AI-generated content helping redefine industry
China Daily

Chinese tech companies are stepping up efforts to make forays into the artificial intelligence-generated content or AIGC sector. [Photo/VCG]

Chinese tech companies are stepping up efforts to make forays into the artificial intelligence-generated content or AIGC sector, as the recently launched ChatGPT, a new chatbot model developed by US-based AI research laboratory OpenAI, has quickly become a hit globally due to its advanced conversational capabilities.

Leveraging machine learning algorithms, ChatGPT can mimic human-like responses with AI-generated content, and assist people with an array of tasks like writing essays, making business proposals, creating poems and even checking for program bugs. It has gained more than 1 million followers after its debut on Nov 30.

Experts said AIGC is likely to become a new engine driving innovation of digital content, rewrite the rules of content creation and free human creators from tedious and time-intensive tasks, with a wide range of applications in fields including finance, culture, tourism, education and healthcare.

Baidu Inc released its AI-powered art generation platform Wenxin Yige in August, which is developed on the company's deep-learning framework PaddlePaddle, and allows users to complete a painting by simply entering a prompt.

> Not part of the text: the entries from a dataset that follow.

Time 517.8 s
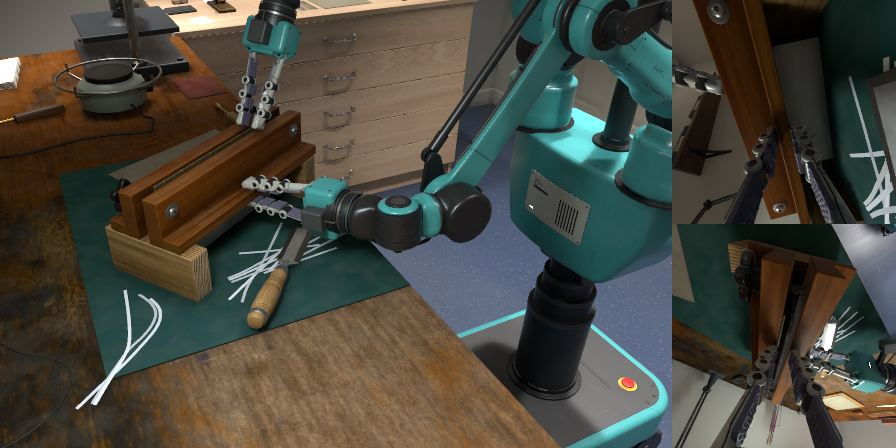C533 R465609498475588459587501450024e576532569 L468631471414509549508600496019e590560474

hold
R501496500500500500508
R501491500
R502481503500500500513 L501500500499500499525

"In the past year, AI has made a great leap and changed its technological direction," said Robin Li, co-founder and CEO of Baidu. "AI has gone from understanding pictures and text to generating content."

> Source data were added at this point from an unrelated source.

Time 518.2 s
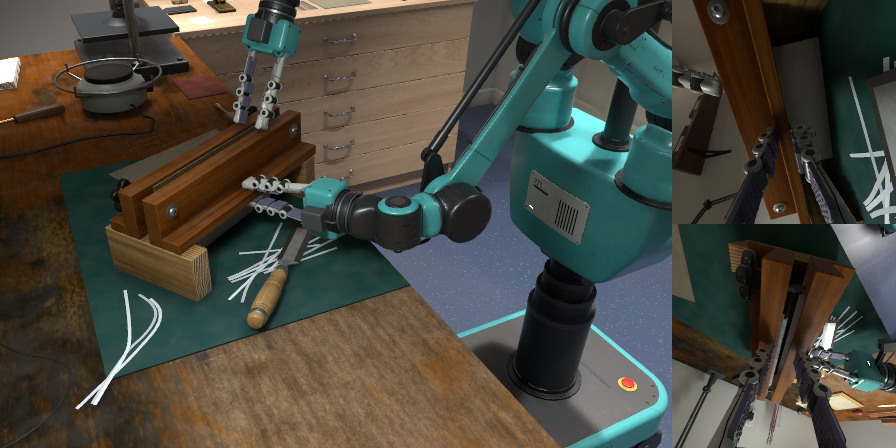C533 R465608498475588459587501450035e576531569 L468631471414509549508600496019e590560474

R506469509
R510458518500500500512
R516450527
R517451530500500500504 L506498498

Li said AIGC will subvert existing content production models in the next decade, and AI has the potential to meet massive demand for content at a tenth of the cost and a hundred times or thousands of times faster.

He said there are three development stages for AIGC. First is the "assistant stage", in which AIGC assists humans to generate content. Next is the "cooperation stage", where AIGC appears in the form of virtual avatars coexisting with creators. The final stage is the "original creation stage", when AI generates content independently.

Jianying, an AI-powered short-video editing app launched by Chinese tech firm ByteDance, allows users to generate creative videos by simply inputting a few keywords or a paragraph of text. Short-video platform Kuaishou said its video editing tool Yunjian can complete more than 80 percent of video content production work, and dramatically improves the efficiency of creators.

Chinese internet company Net-Ease has released Tianyin, an AI music creation platform. Creators can customize a song by entering lyrics and then choose a virtual human to belt out the song. In addition, US tech companies, such as Google, Meta and Microsoft, have jumped on the bandwagon of the fast-growing AIGC segment.

Chen Duan, director of the Digital Economy Integration Innovation Development Center at the Central University of Finance and Economics, said AIGC will boost the innovation of industries, greatly unleash people's demand for expressing their creativity, and drive the evolution of content production's commercial models. Although AIGC is in the initial stage of development, Chen is bullish on its prospects.

Market consultancy Gartner predicts that by 2025, generative AI will account for 10 percent of all data created, compared with less than 1 percent in 2022, and could be used for a range of activities such as creating software code, facilitating drug development and targeted marketing.

Pan Helin, co-director of the Digital Economy and Financial Innovation Research Center at Zhejiang University's International Business School, said AIGC is now in a phase of human-machine cooperation, adding that "we should attach more importance to the human role in creating content while strengthening AI-powered creation in the future".

"We cannot ignore human creativity, and the key to promoting the application of AIGC lies in how to leverage human creation to further improve the quality of AI content production," Pan said.

"In the past, AIGC-related technology was mainly used in word processing. Its application scenarios have been expanded, buoyed by the maturity and popularity of deep-learning models, which have the capabilities of dealing with text, voice, code, image, video and other types of content," said Guo Tao, deputy head of the China Electronic Commerce Expert Service Center and a senior internet expert.